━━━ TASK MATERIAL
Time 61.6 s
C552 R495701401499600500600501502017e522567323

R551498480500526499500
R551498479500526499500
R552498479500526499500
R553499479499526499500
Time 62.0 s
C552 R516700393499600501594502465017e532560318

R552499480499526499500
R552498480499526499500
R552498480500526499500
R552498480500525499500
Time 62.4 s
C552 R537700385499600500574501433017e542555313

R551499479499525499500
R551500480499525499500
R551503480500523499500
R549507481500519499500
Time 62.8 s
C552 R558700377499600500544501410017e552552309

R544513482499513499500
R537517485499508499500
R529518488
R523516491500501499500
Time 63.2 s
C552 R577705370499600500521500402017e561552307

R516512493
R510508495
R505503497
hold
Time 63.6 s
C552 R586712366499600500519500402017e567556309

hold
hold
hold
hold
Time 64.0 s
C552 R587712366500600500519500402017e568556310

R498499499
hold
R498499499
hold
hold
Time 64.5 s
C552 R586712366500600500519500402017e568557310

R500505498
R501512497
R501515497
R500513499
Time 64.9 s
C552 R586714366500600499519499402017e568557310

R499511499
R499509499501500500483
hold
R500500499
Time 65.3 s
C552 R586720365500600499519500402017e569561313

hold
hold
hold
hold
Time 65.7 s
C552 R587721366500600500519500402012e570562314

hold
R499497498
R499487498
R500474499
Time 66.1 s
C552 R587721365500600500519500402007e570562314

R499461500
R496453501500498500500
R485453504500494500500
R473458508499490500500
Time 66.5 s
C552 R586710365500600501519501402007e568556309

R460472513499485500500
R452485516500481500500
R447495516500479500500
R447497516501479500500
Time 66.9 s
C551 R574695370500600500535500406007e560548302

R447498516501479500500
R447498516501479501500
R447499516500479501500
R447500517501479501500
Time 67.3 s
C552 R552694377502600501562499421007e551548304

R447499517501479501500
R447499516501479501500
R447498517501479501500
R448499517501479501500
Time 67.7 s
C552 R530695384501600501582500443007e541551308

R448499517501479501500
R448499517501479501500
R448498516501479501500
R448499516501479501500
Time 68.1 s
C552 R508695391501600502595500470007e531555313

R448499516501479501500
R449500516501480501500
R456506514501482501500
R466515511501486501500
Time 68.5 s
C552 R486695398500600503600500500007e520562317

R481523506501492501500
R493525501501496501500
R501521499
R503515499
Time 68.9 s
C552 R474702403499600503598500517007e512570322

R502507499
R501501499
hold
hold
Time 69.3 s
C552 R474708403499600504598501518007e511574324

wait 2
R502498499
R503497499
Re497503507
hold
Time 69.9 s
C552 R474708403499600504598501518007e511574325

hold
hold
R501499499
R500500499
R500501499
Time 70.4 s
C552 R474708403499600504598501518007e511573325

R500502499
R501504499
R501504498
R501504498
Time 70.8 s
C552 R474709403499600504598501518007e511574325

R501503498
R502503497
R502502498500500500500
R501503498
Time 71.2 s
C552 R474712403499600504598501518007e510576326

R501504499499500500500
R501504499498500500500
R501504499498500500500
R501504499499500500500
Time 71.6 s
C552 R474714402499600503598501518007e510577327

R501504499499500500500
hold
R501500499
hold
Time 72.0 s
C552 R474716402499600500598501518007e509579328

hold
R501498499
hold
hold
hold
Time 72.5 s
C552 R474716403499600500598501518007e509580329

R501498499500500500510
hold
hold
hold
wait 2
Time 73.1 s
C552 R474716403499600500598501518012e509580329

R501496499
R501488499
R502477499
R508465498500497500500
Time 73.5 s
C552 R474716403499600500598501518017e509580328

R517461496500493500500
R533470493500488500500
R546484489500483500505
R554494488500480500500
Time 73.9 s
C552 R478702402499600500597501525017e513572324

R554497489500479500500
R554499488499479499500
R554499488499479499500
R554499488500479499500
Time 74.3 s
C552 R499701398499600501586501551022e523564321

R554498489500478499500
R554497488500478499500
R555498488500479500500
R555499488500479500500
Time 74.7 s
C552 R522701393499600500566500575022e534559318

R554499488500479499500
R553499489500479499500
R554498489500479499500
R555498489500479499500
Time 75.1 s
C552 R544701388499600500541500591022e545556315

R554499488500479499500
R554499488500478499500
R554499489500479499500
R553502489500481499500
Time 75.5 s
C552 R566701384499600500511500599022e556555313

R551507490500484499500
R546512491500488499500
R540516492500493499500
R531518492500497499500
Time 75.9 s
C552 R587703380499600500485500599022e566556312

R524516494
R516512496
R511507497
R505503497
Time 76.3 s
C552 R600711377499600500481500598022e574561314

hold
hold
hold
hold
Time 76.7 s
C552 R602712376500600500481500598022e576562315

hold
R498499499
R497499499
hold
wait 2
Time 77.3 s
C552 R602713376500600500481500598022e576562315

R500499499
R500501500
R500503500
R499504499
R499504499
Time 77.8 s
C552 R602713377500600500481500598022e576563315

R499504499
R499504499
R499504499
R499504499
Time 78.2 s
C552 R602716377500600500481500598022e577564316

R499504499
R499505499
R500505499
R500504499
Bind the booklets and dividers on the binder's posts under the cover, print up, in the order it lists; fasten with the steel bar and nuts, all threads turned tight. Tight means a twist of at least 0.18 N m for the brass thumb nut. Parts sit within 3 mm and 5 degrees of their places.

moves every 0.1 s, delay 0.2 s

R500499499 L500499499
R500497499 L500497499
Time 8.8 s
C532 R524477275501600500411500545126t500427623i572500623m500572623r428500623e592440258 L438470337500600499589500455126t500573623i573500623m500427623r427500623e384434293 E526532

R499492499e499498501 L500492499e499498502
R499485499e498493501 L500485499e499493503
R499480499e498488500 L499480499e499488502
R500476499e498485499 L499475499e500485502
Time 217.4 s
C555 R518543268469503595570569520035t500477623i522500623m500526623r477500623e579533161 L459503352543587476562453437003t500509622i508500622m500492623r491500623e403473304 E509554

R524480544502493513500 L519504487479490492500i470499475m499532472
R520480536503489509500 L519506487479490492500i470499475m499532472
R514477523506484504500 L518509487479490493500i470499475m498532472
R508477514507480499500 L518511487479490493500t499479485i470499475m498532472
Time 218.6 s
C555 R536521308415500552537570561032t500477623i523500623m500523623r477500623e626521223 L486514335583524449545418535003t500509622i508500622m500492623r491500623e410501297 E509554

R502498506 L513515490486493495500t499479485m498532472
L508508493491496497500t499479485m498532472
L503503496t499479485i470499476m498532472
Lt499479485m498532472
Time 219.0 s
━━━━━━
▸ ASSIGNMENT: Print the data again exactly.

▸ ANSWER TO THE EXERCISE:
Time 61.6 s
C552 R495701401499600500600501502017e522567323

R551498480500526499500
R551498479500526499500
R552498479500526499500
R553499479499526499500
Time 62.0 s
C552 R516700393499600501594502465017e532560318

R552499480499526499500
R552498480499526499500
R552498480500526499500
R552498480500525499500
Time 62.4 s
C552 R537700385499600500574501433017e542555313

R551499479499525499500
R551500480499525499500
R551503480500523499500
R549507481500519499500
Time 62.8 s
C552 R558700377499600500544501410017e552552309

R544513482499513499500
R537517485499508499500
R529518488
R523516491500501499500
Time 63.2 s
C552 R577705370499600500521500402017e561552307

R516512493
R510508495
R505503497
hold
Time 63.6 s
C552 R586712366499600500519500402017e567556309

hold
hold
hold
hold
Time 64.0 s
C552 R587712366500600500519500402017e568556310

R498499499
hold
R498499499
hold
hold
Time 64.5 s
C552 R586712366500600500519500402017e568557310

R500505498
R501512497
R501515497
R500513499
Time 64.9 s
C552 R586714366500600499519499402017e568557310

R499511499
R499509499501500500483
hold
R500500499
Time 65.3 s
C552 R586720365500600499519500402017e569561313

hold
hold
hold
hold
Time 65.7 s
C552 R587721366500600500519500402012e570562314

hold
R499497498
R499487498
R500474499
Time 66.1 s
C552 R587721365500600500519500402007e570562314

R499461500
R496453501500498500500
R485453504500494500500
R473458508499490500500
Time 66.5 s
C552 R586710365500600501519501402007e568556309

R460472513499485500500
R452485516500481500500
R447495516500479500500
R447497516501479500500
Time 66.9 s
C551 R574695370500600500535500406007e560548302

R447498516501479500500
R447498516501479501500
R447499516500479501500
R447500517501479501500
Time 67.3 s
C552 R552694377502600501562499421007e551548304

R447499517501479501500
R447499516501479501500
R447498517501479501500
R448499517501479501500
Time 67.7 s
C552 R530695384501600501582500443007e541551308

R448499517501479501500
R448499517501479501500
R448498516501479501500
R448499516501479501500
Time 68.1 s
C552 R508695391501600502595500470007e531555313

R448499516501479501500
R449500516501480501500
R456506514501482501500
R466515511501486501500
Time 68.5 s
C552 R486695398500600503600500500007e520562317

R481523506501492501500
R493525501501496501500
R501521499
R503515499
Time 68.9 s
C552 R474702403499600503598500517007e512570322

R502507499
R501501499
hold
hold
Time 69.3 s
C552 R474708403499600504598501518007e511574324

wait 2
R502498499
R503497499
Re497503507
hold
Time 69.9 s
C552 R474708403499600504598501518007e511574325

hold
hold
R501499499
R500500499
R500501499
Time 70.4 s
C552 R474708403499600504598501518007e511573325

R500502499
R501504499
R501504498
R501504498
Time 70.8 s
C552 R474709403499600504598501518007e511574325

R501503498
R502503497
R502502498500500500500
R501503498
Time 71.2 s
C552 R474712403499600504598501518007e510576326

R501504499499500500500
R501504499498500500500
R501504499498500500500
R501504499499500500500
Time 71.6 s
C552 R474714402499600503598501518007e510577327

R501504499499500500500
hold
R501500499
hold
Time 72.0 s
C552 R474716402499600500598501518007e509579328

hold
R501498499
hold
hold
hold
Time 72.5 s
C552 R474716403499600500598501518007e509580329

R501498499500500500510
hold
hold
hold
wait 2
Time 73.1 s
C552 R474716403499600500598501518012e509580329

R501496499
R501488499
R502477499
R508465498500497500500
Time 73.5 s
C552 R474716403499600500598501518017e509580328

R517461496500493500500
R533470493500488500500
R546484489500483500505
R554494488500480500500
Time 73.9 s
C552 R478702402499600500597501525017e513572324

R554497489500479500500
R554499488499479499500
R554499488499479499500
R554499488500479499500
Time 74.3 s
C552 R499701398499600501586501551022e523564321

R554498489500478499500
R554497488500478499500
R555498488500479500500
R555499488500479500500
Time 74.7 s
C552 R522701393499600500566500575022e534559318

R554499488500479499500
R553499489500479499500
R554498489500479499500
R555498489500479499500
Time 75.1 s
C552 R544701388499600500541500591022e545556315

R554499488500479499500
R554499488500478499500
R554499489500479499500
R553502489500481499500
Time 75.5 s
C552 R566701384499600500511500599022e556555313

R551507490500484499500
R546512491500488499500
R540516492500493499500
R531518492500497499500
Time 75.9 s
C552 R587703380499600500485500599022e566556312

R524516494
R516512496
R511507497
R505503497
Time 76.3 s
C552 R600711377499600500481500598022e574561314

hold
hold
hold
hold
Time 76.7 s
C552 R602712376500600500481500598022e576562315

hold
R498499499
R497499499
hold
wait 2
Time 77.3 s
C552 R602713376500600500481500598022e576562315

R500499499
R500501500
R500503500
R499504499
R499504499
Time 77.8 s
C552 R602713377500600500481500598022e576563315

R499504499
R499504499
R499504499
R499504499
Time 78.2 s
C552 R602716377500600500481500598022e577564316

R499504499
R499505499
R500505499
R500504499
Bind the booklets and dividers on the binder's posts under the cover, print up, in the order it lists; fasten with the steel bar and nuts, all threads turned tight. Tight means a twist of at least 0.18 N m for the brass thumb nut. Parts sit within 3 mm and 5 degrees of their places.

moves every 0.1 s, delay 0.2 s

R500499499 L500499499
R500497499 L500497499
Time 8.8 s
C532 R524477275501600500411500545126t500427623i572500623m500572623r428500623e592440258 L438470337500600499589500455126t500573623i573500623m500427623r427500623e384434293 E526532

R499492499e499498501 L500492499e499498502
R499485499e498493501 L500485499e499493503
R499480499e498488500 L499480499e499488502
R500476499e498485499 L499475499e500485502
Time 217.4 s
C555 R518543268469503595570569520035t500477623i522500623m500526623r477500623e579533161 L459503352543587476562453437003t500509622i508500622m500492623r491500623e403473304 E509554

R524480544502493513500 L519504487479490492500i470499475m499532472
R520480536503489509500 L519506487479490492500i470499475m499532472
R514477523506484504500 L518509487479490493500i470499475m498532472
R508477514507480499500 L518511487479490493500t499479485i470499475m498532472
Time 218.6 s
C555 R536521308415500552537570561032t500477623i523500623m500523623r477500623e626521223 L486514335583524449545418535003t500509622i508500622m500492623r491500623e410501297 E509554

R502498506 L513515490486493495500t499479485m498532472
L508508493491496497500t499479485m498532472
L503503496t499479485i470499476m498532472
Lt499479485m498532472
Time 219.0 s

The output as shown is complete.